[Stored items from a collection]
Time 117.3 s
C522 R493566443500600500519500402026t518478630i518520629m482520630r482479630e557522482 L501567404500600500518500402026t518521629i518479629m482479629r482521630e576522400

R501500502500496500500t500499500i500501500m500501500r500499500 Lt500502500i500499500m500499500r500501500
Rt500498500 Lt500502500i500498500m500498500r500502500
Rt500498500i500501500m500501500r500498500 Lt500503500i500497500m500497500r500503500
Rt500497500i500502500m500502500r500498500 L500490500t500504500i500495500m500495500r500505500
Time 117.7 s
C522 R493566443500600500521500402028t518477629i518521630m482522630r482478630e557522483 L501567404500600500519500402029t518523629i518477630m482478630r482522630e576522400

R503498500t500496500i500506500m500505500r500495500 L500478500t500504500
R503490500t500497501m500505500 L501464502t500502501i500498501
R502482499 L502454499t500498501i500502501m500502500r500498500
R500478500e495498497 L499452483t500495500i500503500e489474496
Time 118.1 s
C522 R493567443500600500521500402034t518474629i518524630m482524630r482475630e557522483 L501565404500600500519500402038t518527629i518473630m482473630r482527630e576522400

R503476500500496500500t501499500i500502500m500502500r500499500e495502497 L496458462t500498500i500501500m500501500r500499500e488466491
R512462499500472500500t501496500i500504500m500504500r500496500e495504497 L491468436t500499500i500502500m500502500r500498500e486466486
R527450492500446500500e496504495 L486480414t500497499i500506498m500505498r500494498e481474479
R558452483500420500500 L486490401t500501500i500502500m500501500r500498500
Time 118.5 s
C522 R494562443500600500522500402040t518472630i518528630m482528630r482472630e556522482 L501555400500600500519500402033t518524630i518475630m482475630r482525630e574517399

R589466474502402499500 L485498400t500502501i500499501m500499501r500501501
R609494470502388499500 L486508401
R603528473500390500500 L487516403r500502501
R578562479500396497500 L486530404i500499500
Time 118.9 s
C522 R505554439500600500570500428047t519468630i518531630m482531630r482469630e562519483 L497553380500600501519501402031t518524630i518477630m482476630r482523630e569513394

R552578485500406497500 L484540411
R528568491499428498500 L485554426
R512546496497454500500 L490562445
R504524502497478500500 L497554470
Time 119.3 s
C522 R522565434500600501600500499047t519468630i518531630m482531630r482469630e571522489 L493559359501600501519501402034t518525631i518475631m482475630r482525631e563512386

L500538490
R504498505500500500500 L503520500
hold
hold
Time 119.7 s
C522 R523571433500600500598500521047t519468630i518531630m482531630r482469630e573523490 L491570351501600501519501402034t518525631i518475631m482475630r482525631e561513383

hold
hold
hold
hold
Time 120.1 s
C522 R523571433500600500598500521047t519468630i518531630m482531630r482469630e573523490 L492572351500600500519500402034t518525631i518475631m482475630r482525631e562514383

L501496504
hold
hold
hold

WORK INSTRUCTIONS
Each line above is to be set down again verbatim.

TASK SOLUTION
Time 117.3 s
C522 R493566443500600500519500402026t518478630i518520629m482520630r482479630e557522482 L501567404500600500518500402026t518521629i518479629m482479629r482521630e576522400

R501500502500496500500t500499500i500501500m500501500r500499500 Lt500502500i500499500m500499500r500501500
Rt500498500 Lt500502500i500498500m500498500r500502500
Rt500498500i500501500m500501500r500498500 Lt500503500i500497500m500497500r500503500
Rt500497500i500502500m500502500r500498500 L500490500t500504500i500495500m500495500r500505500
Time 117.7 s
C522 R493566443500600500521500402028t518477629i518521630m482522630r482478630e557522483 L501567404500600500519500402029t518523629i518477630m482478630r482522630e576522400

R503498500t500496500i500506500m500505500r500495500 L500478500t500504500
R503490500t500497501m500505500 L501464502t500502501i500498501
R502482499 L502454499t500498501i500502501m500502500r500498500
R500478500e495498497 L499452483t500495500i500503500e489474496
Time 118.1 s
C522 R493567443500600500521500402034t518474629i518524630m482524630r482475630e557522483 L501565404500600500519500402038t518527629i518473630m482473630r482527630e576522400

R503476500500496500500t501499500i500502500m500502500r500499500e495502497 L496458462t500498500i500501500m500501500r500499500e488466491
R512462499500472500500t501496500i500504500m500504500r500496500e495504497 L491468436t500499500i500502500m500502500r500498500e486466486
R527450492500446500500e496504495 L486480414t500497499i500506498m500505498r500494498e481474479
R558452483500420500500 L486490401t500501500i500502500m500501500r500498500
Time 118.5 s
C522 R494562443500600500522500402040t518472630i518528630m482528630r482472630e556522482 L501555400500600500519500402033t518524630i518475630m482475630r482525630e574517399

R589466474502402499500 L485498400t500502501i500499501m500499501r500501501
R609494470502388499500 L486508401
R603528473500390500500 L487516403r500502501
R578562479500396497500 L486530404i500499500
Time 118.9 s
C522 R505554439500600500570500428047t519468630i518531630m482531630r482469630e562519483 L497553380500600501519501402031t518524630i518477630m482476630r482523630e569513394

R552578485500406497500 L484540411
R528568491499428498500 L485554426
R512546496497454500500 L490562445
R504524502497478500500 L497554470
Time 119.3 s
C522 R522565434500600501600500499047t519468630i518531630m482531630r482469630e571522489 L493559359501600501519501402034t518525631i518475631m482475630r482525631e563512386

L500538490
R504498505500500500500 L503520500
hold
hold
Time 119.7 s
C522 R523571433500600500598500521047t519468630i518531630m482531630r482469630e573523490 L491570351501600501519501402034t518525631i518475631m482475630r482525631e561513383

hold
hold
hold
hold
Time 120.1 s
C522 R523571433500600500598500521047t519468630i518531630m482531630r482469630e573523490 L492572351500600500519500402034t518525631i518475631m482475630r482525631e562514383

L501496504
hold
hold
hold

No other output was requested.